MADINA, LIBAS86.COM – Situasi di pusat pemerintahan Kabupaten Mandailing Natal memanas ketika puluhan massa yang mengatasnamakan diri sebagai Gordang Sambilan Centre menggelar aksi unjuk rasa di rumah dinas Bupati Madina, yang kemudian berlanjut ke Gedung DPRD Madina, Senin (5/1/2026).
Pantauan di lapangan, massa mulai berkumpul sejak pagi hari dengan membawa spanduk dan poster berisi sejumlah tuntutan. Aksi berlangsung di bawah pengawalan ketat aparat kepolisian. Secara bergantian, orator menyampaikan aspirasi yang pada intinya menyoroti kondisi Mandailing Natal yang menurut mereka belum menunjukkan perubahan signifikan meski daerah tersebut telah berusia 26 tahun.
Ketua Gordang Sambilan Centre, Miswaruddin Daulay, dalam orasinya menyampaikan kritik terhadap kepemimpinan Bupati Madina, Saipullah Nasution, yang menurutnya belum memenuhi ekspektasi sebagian masyarakat.
ADVERTISEMENT

SCROLL TO RESUME CONTENT
“Pada Pilkada 2024 lalu masyarakat menaruh harapan besar. Namun belum genap satu tahun menjabat, justru muncul isu operasi tangkap tangan KPK. Hal ini perlu dijelaskan secara terbuka kepada publik,” ujar Miswaruddin dari atas mobil komando.
Ia mengklaim hingga saat ini belum terdapat penjelasan resmi dari KPK RI terkait isu OTT yang mencuat pada Juli 2025, sementara menurutnya telah terjadi penggeledahan dan penyitaan dokumen. Kondisi tersebut, kata dia, menimbulkan keresahan dan kegaduhan di tengah masyarakat.
Usai berorasi di rumah dinas bupati, massa bergerak menuju Gedung DPRD Madina.

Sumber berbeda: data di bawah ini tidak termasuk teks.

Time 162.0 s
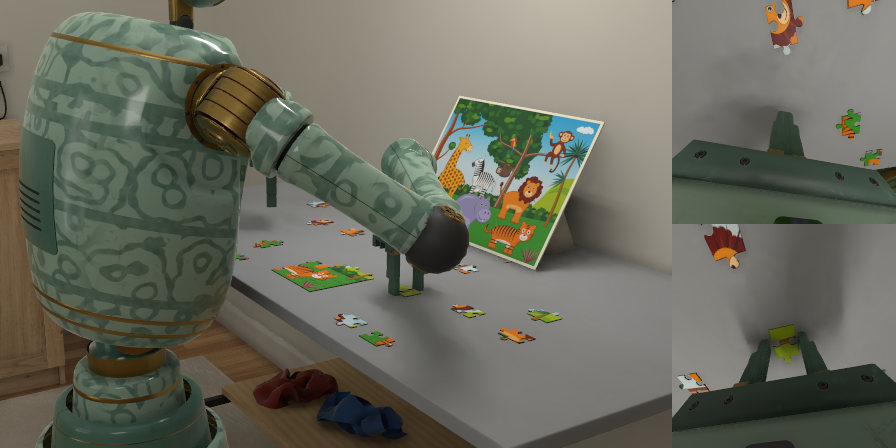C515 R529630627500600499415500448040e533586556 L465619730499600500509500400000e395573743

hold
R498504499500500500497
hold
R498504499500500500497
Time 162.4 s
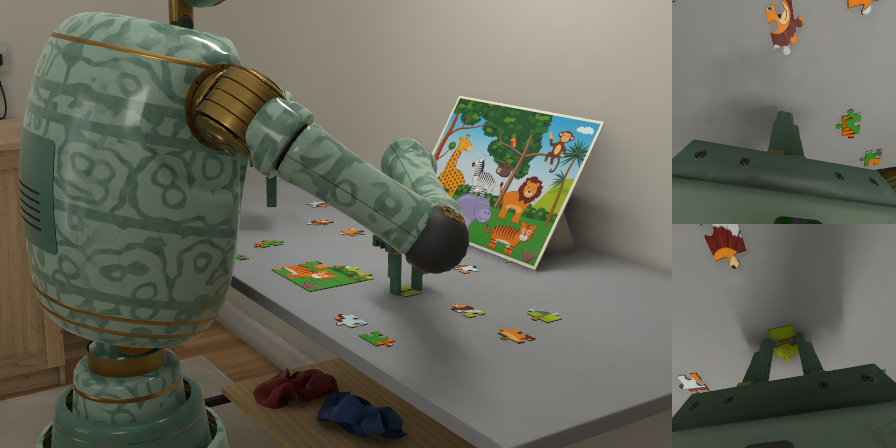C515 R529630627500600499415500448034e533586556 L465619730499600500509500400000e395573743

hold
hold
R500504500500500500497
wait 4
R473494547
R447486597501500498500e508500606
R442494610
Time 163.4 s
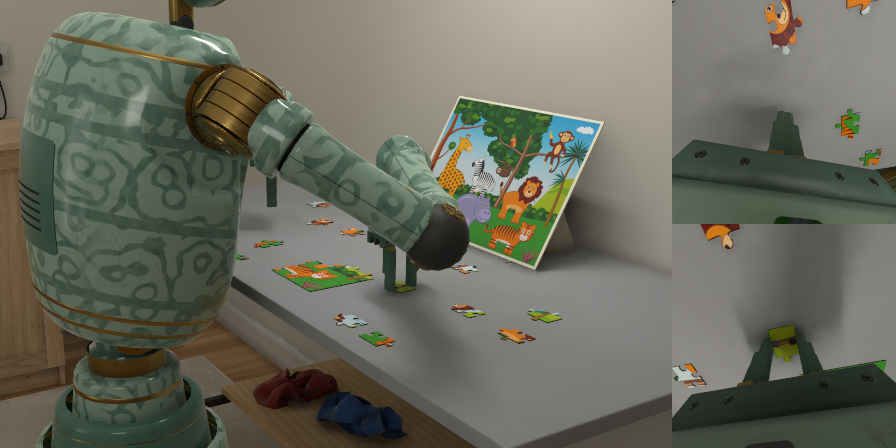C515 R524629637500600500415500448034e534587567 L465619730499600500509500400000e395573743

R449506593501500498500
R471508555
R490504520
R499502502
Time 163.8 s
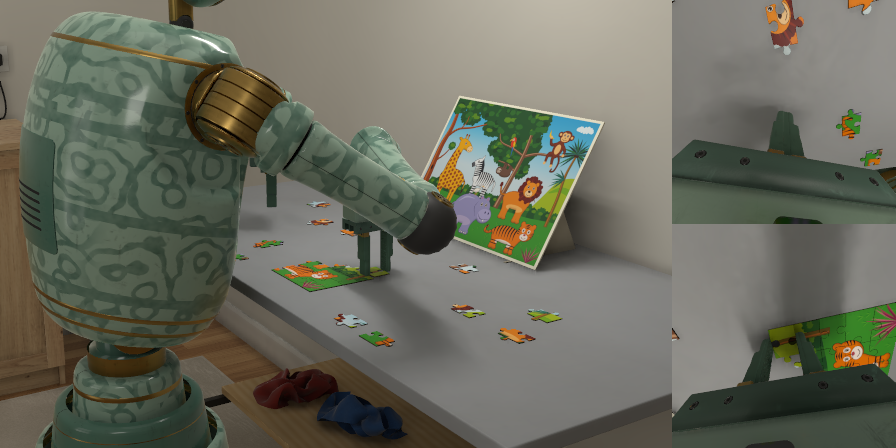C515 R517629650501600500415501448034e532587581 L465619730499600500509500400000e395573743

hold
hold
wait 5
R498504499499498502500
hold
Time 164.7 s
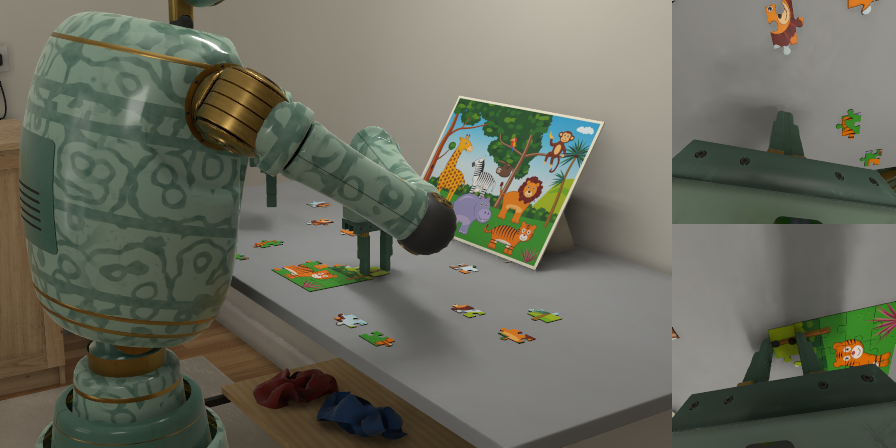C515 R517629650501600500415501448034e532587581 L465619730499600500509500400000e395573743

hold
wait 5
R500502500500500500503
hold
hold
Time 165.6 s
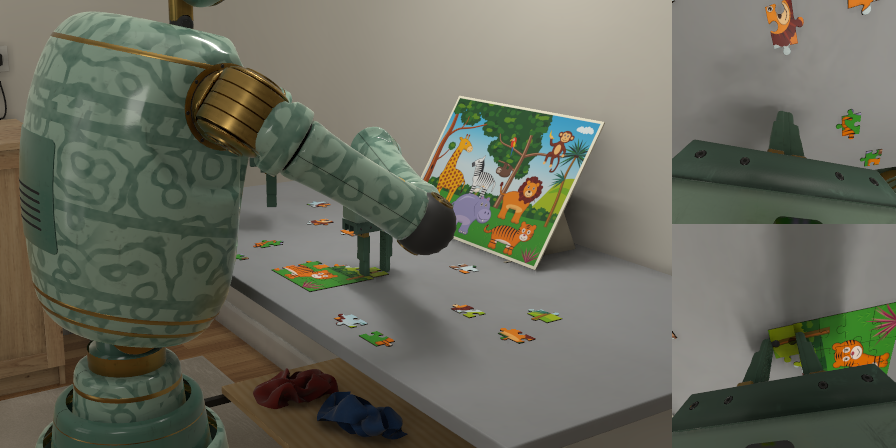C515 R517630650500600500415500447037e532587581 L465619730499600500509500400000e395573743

Di hadapan gedung legislatif tersebut, Gordang Sambilan Centre mendesak DPRD agar menjalankan fungsi pengawasan secara maksimal, termasuk mempertimbangkan penggunaan hak interpelasi dan hak angket sesuai ketentuan perundang-undangan.
Selain isu OTT, massa aksi juga menyampaikan sejumlah tudingan lain, di antaranya dugaan utang Pilkada 2024 sebesar Rp2,3 miliar terkait pengadaan Alat Peraga Kampanye (APK), dugaan pelanggaran Undang-Undang Nomor 10 Tahun 2016 tentang Pilkada terkait mutasi ASN, dugaan pungutan liar jabatan, gratifikasi di lingkungan OPD, hingga dugaan tekanan terhadap perusahaan perkebunan kelapa sawit. Dalam aksinya, massa secara terbuka menyuarakan tuntutan agar Saipullah Nasution mundur dari jabatannya sebagai Bupati Madina.
Menanggapi rangkaian aksi dan berbagai tudingan tersebut, Tim Penasihat Hukum (TPH) Bupati Mandailing Natal melalui Achmad Sandry, S.H., M.Kn., menyampaikan bantahan tegas.
“Kami menegaskan bahwa klien kami, H. Saipullah Nasution, S.H., M.H. dan Atika Azmi Utammi, tidak memiliki utang uang maupun utang politik dalam Pilkada Mandailing Natal 2024. Klaim utang sebesar Rp2,3 miliar tersebut tidak benar karena tidak pernah ada perjanjian utang-piutang,” ujarnya kepada wartawan.
Ia juga membantah tudingan keterlibatan kliennya dalam isu OTT KPK, mutasi ASN, pungutan liar jabatan, hingga permintaan fee proyek.
“Seluruh tuduhan tersebut tidak berdasar dan kami nilai sebagai fitnah. Atas hal tersebut, kami telah menempuh langkah hukum dengan melaporkannya secara resmi ke Polda Sumatera Utara atas dugaan pencemaran nama baik, fitnah, ujaran kebencian, dan pemerasan,” tegasnya.
Achmad Sandry menambahkan, saat ini Bupati Madina tetap fokus menjalankan roda pemerintahan, pemulihan pascabencana, serta mendukung agenda pemberantasan narkoba di wilayah Mandailing Natal.
“Kami mengimbau masyarakat tetap tenang, tidak terprovokasi, serta menghormati proses hukum yang sedang berjalan,” pungkasnya.